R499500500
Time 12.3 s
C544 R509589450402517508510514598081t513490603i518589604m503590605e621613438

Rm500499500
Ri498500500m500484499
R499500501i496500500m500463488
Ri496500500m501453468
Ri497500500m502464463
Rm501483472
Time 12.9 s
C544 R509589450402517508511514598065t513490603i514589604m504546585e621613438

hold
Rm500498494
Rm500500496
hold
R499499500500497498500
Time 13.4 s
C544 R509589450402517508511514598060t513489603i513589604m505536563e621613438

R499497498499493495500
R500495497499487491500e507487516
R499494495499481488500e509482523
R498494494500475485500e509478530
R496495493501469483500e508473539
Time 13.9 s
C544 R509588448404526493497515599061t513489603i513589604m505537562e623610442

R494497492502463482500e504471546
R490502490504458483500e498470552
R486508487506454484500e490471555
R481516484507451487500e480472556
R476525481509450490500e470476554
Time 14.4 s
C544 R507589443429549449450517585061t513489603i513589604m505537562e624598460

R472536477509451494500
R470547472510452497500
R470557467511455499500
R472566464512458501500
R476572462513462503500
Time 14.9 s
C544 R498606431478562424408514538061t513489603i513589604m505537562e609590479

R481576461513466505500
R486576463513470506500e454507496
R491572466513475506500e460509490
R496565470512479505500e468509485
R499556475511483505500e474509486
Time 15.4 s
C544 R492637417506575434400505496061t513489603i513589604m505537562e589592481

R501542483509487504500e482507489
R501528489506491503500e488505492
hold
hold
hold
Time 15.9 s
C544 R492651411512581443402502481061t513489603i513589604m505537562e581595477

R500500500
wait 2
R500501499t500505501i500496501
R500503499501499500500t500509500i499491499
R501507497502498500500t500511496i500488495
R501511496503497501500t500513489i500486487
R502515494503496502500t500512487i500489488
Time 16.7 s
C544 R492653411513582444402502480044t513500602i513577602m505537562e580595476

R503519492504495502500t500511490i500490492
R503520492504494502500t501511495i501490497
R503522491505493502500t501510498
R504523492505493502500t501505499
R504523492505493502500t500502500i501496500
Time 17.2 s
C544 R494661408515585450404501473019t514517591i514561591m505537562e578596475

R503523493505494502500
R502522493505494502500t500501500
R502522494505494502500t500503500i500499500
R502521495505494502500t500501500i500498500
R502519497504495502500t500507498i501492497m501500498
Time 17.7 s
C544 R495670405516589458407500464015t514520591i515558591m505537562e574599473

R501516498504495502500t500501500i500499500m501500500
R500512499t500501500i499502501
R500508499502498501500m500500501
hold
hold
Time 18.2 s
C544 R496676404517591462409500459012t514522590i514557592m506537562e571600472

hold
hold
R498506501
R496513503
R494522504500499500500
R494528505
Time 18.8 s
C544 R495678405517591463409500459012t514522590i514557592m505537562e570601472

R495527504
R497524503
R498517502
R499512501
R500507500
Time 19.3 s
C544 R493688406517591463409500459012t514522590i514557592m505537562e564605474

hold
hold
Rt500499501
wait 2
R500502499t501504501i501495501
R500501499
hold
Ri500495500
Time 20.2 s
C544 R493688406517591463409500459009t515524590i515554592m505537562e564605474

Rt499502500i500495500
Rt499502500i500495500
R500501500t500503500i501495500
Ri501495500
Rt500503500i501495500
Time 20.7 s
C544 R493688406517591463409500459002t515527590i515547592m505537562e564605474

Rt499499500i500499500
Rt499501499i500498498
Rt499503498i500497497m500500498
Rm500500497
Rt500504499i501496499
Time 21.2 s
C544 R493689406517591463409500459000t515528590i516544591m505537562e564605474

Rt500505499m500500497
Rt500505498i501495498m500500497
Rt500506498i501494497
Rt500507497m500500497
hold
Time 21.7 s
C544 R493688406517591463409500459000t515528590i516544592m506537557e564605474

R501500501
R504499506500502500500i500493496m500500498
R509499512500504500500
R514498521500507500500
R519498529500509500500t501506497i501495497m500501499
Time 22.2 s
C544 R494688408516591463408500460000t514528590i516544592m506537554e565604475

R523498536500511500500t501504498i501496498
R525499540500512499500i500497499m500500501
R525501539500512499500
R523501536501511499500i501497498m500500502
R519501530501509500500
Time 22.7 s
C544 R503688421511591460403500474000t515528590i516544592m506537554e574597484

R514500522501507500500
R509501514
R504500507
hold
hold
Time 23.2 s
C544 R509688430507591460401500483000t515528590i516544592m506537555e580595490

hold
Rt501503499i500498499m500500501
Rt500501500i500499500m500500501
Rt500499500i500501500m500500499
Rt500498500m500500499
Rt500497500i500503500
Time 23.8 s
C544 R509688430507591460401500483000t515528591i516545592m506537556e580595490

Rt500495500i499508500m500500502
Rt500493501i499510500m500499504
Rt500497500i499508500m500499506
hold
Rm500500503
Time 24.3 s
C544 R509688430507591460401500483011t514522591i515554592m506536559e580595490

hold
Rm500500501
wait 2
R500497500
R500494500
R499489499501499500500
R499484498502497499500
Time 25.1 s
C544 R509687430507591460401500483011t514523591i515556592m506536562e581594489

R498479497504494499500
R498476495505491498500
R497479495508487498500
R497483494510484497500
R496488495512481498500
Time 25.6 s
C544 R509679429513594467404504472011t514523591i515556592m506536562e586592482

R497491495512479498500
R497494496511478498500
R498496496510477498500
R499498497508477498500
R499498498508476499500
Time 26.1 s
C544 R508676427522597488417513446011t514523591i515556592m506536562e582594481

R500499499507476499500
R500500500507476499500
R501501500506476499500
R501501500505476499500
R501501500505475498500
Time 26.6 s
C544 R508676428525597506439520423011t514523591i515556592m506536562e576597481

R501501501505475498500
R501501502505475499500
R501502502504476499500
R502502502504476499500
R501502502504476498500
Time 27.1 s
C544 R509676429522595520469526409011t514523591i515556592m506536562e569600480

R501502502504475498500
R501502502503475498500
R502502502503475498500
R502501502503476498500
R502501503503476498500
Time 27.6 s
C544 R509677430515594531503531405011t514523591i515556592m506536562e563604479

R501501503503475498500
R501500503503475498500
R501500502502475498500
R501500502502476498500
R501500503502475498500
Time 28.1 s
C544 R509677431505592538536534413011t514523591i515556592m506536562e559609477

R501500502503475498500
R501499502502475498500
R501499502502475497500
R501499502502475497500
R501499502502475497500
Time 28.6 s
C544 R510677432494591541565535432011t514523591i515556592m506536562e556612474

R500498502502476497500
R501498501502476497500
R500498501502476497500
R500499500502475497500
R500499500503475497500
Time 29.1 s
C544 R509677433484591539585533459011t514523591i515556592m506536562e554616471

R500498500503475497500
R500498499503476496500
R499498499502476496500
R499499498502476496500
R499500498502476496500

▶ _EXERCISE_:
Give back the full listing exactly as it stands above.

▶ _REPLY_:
R499500500
Time 12.3 s
C544 R509589450402517508510514598081t513490603i518589604m503590605e621613438

Rm500499500
Ri498500500m500484499
R499500501i496500500m500463488
Ri496500500m501453468
Ri497500500m502464463
Rm501483472
Time 12.9 s
C544 R509589450402517508511514598065t513490603i514589604m504546585e621613438

hold
Rm500498494
Rm500500496
hold
R499499500500497498500
Time 13.4 s
C544 R509589450402517508511514598060t513489603i513589604m505536563e621613438

R499497498499493495500
R500495497499487491500e507487516
R499494495499481488500e509482523
R498494494500475485500e509478530
R496495493501469483500e508473539
Time 13.9 s
C544 R509588448404526493497515599061t513489603i513589604m505537562e623610442

R494497492502463482500e504471546
R490502490504458483500e498470552
R486508487506454484500e490471555
R481516484507451487500e480472556
R476525481509450490500e470476554
Time 14.4 s
C544 R507589443429549449450517585061t513489603i513589604m505537562e624598460

R472536477509451494500
R470547472510452497500
R470557467511455499500
R472566464512458501500
R476572462513462503500
Time 14.9 s
C544 R498606431478562424408514538061t513489603i513589604m505537562e609590479

R481576461513466505500
R486576463513470506500e454507496
R491572466513475506500e460509490
R496565470512479505500e468509485
R499556475511483505500e474509486
Time 15.4 s
C544 R492637417506575434400505496061t513489603i513589604m505537562e589592481

R501542483509487504500e482507489
R501528489506491503500e488505492
hold
hold
hold
Time 15.9 s
C544 R492651411512581443402502481061t513489603i513589604m505537562e581595477

R500500500
wait 2
R500501499t500505501i500496501
R500503499501499500500t500509500i499491499
R501507497502498500500t500511496i500488495
R501511496503497501500t500513489i500486487
R502515494503496502500t500512487i500489488
Time 16.7 s
C544 R492653411513582444402502480044t513500602i513577602m505537562e580595476

R503519492504495502500t500511490i500490492
R503520492504494502500t501511495i501490497
R503522491505493502500t501510498
R504523492505493502500t501505499
R504523492505493502500t500502500i501496500
Time 17.2 s
C544 R494661408515585450404501473019t514517591i514561591m505537562e578596475

R503523493505494502500
R502522493505494502500t500501500
R502522494505494502500t500503500i500499500
R502521495505494502500t500501500i500498500
R502519497504495502500t500507498i501492497m501500498
Time 17.7 s
C544 R495670405516589458407500464015t514520591i515558591m505537562e574599473

R501516498504495502500t500501500i500499500m501500500
R500512499t500501500i499502501
R500508499502498501500m500500501
hold
hold
Time 18.2 s
C544 R496676404517591462409500459012t514522590i514557592m506537562e571600472

hold
hold
R498506501
R496513503
R494522504500499500500
R494528505
Time 18.8 s
C544 R495678405517591463409500459012t514522590i514557592m505537562e570601472

R495527504
R497524503
R498517502
R499512501
R500507500
Time 19.3 s
C544 R493688406517591463409500459012t514522590i514557592m505537562e564605474

hold
hold
Rt500499501
wait 2
R500502499t501504501i501495501
R500501499
hold
Ri500495500
Time 20.2 s
C544 R493688406517591463409500459009t515524590i515554592m505537562e564605474

Rt499502500i500495500
Rt499502500i500495500
R500501500t500503500i501495500
Ri501495500
Rt500503500i501495500
Time 20.7 s
C544 R493688406517591463409500459002t515527590i515547592m505537562e564605474

Rt499499500i500499500
Rt499501499i500498498
Rt499503498i500497497m500500498
Rm500500497
Rt500504499i501496499
Time 21.2 s
C544 R493689406517591463409500459000t515528590i516544591m505537562e564605474

Rt500505499m500500497
Rt500505498i501495498m500500497
Rt500506498i501494497
Rt500507497m500500497
hold
Time 21.7 s
C544 R493688406517591463409500459000t515528590i516544592m506537557e564605474

R501500501
R504499506500502500500i500493496m500500498
R509499512500504500500
R514498521500507500500
R519498529500509500500t501506497i501495497m500501499
Time 22.2 s
C544 R494688408516591463408500460000t514528590i516544592m506537554e565604475

R523498536500511500500t501504498i501496498
R525499540500512499500i500497499m500500501
R525501539500512499500
R523501536501511499500i501497498m500500502
R519501530501509500500
Time 22.7 s
C544 R503688421511591460403500474000t515528590i516544592m506537554e574597484

R514500522501507500500
R509501514
R504500507
hold
hold
Time 23.2 s
C544 R509688430507591460401500483000t515528590i516544592m506537555e580595490

hold
Rt501503499i500498499m500500501
Rt500501500i500499500m500500501
Rt500499500i500501500m500500499
Rt500498500m500500499
Rt500497500i500503500
Time 23.8 s
C544 R509688430507591460401500483000t515528591i516545592m506537556e580595490

Rt500495500i499508500m500500502
Rt500493501i499510500m500499504
Rt500497500i499508500m500499506
hold
Rm500500503
Time 24.3 s
C544 R509688430507591460401500483011t514522591i515554592m506536559e580595490

hold
Rm500500501
wait 2
R500497500
R500494500
R499489499501499500500
R499484498502497499500
Time 25.1 s
C544 R509687430507591460401500483011t514523591i515556592m506536562e581594489

R498479497504494499500
R498476495505491498500
R497479495508487498500
R497483494510484497500
R496488495512481498500
Time 25.6 s
C544 R509679429513594467404504472011t514523591i515556592m506536562e586592482

R497491495512479498500
R497494496511478498500
R498496496510477498500
R499498497508477498500
R499498498508476499500
Time 26.1 s
C544 R508676427522597488417513446011t514523591i515556592m506536562e582594481

R500499499507476499500
R500500500507476499500
R501501500506476499500
R501501500505476499500
R501501500505475498500
Time 26.6 s
C544 R508676428525597506439520423011t514523591i515556592m506536562e576597481

R501501501505475498500
R501501502505475499500
R501502502504476499500
R502502502504476499500
R501502502504476498500
Time 27.1 s
C544 R509676429522595520469526409011t514523591i515556592m506536562e569600480

R501502502504475498500
R501502502503475498500
R502502502503475498500
R502501502503476498500
R502501503503476498500
Time 27.6 s
C544 R509677430515594531503531405011t514523591i515556592m506536562e563604479

R501501503503475498500
R501500503503475498500
R501500502502475498500
R501500502502476498500
R501500503502475498500
Time 28.1 s
C544 R509677431505592538536534413011t514523591i515556592m506536562e559609477

R501500502503475498500
R501499502502475498500
R501499502502475497500
R501499502502475497500
R501499502502475497500
Time 28.6 s
C544 R510677432494591541565535432011t514523591i515556592m506536562e556612474

R500498502502476497500
R501498501502476497500
R500498501502476497500
R500499500502475497500
R500499500503475497500
Time 29.1 s
C544 R509677433484591539585533459011t514523591i515556592m506536562e554616471

R500498500503475497500
R500498499503476496500
R499498499502476496500
R499499498502476496500
R499500498502476496500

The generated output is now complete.